If you want to see if a specific version of tls is supported you can specify on the command line which version of tls to use:

    openssl s_client -connect servername:143 -starttls imap -tls1

    ....
    SSL-Session:
        Protocol  : TLSv1
        Cipher    : DHE-RSA-AES256-SHA
        Session-ID: B73943E3C764F2A08120794941F3E314A758F8FB6D6D037B31B7ECF7F197C7ED
    ....

That is of course if you haven't disabled TLSv1.0.

If you have, the response looks something like:

    openssl s_client -connect servername:143 -starttls imap -tls1

    CONNECTED(00000003)
    write:errno=104
    ---
    no peer certificate available
    ---
    No client certificate CA names sent
    ---
    SSL handshake has read 271 bytes and written 0 bytes
    ---
    New, (NONE), Cipher is (NONE)
    Secure Renegotiation IS NOT supported
    Compression: NONE
    Expansion: NONE
    SSL-Session:
        Protocol  : TLSv1
        Cipher    : 0000
        Session-ID:
        Session-ID-ctx:
        Master-Key:
        Key-Arg   : None
        Krb5 Principal: None
        PSK identity: None
        PSK identity hint: None
        Start Time: 1441903081
        Timeout   : 7200 (sec)
        Verify return code: 0 (ok)
    ---

Openssl s_client also supports other tls-enbled protocols - see the documentation for details.

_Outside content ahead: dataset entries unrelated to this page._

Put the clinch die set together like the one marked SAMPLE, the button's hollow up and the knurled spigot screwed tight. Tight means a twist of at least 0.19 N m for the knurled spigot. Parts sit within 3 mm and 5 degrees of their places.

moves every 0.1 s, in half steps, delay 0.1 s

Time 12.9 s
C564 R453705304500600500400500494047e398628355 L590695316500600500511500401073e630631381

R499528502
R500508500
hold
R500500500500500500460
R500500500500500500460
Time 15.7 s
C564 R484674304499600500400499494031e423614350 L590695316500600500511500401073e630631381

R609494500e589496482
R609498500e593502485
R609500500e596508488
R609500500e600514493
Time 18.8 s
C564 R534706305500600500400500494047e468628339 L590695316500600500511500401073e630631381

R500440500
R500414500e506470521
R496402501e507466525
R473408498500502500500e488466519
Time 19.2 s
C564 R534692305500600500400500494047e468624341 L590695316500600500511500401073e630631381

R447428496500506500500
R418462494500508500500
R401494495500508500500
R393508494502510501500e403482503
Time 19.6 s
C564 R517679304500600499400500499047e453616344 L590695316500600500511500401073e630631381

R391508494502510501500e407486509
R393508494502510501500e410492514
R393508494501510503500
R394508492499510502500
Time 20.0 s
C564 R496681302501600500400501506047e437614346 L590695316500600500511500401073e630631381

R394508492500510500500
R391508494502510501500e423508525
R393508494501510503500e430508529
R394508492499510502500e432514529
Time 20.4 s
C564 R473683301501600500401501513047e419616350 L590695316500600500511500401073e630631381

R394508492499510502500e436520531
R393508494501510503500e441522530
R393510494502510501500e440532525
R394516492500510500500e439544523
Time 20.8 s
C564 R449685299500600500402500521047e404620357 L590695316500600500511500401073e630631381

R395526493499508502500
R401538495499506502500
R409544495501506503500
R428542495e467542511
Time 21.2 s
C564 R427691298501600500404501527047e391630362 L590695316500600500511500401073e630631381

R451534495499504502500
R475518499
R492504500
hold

Hopefully this will help you test your own servers.

Lousy Workaround

How to work around this? Well, for us, a separate vlan, with a secondary IP address for the mail server, and special vpn access to that vlan. Dovecot lets you have different ssl_protocol settings per IP that the daemon is listening on, so I have a block in my 10-ssl.conf that looks like this:

    ssl_protocols = !SSLv2 !SSLv3 !TLSv1

    local 192.168.128.139 {
    ssl_protocols = !SSLv2 !SSLv3
    }

which disabled TLSv1.0 on the public interface, but leaves it enabled on the more tightly controlled vlan. Theoreticlly this is enough of a compensating control to keep the PCI auditors happy. Yes, to check mail, my iphone users have to VPN in. Ugh. Hopefully Apple will fix this soon.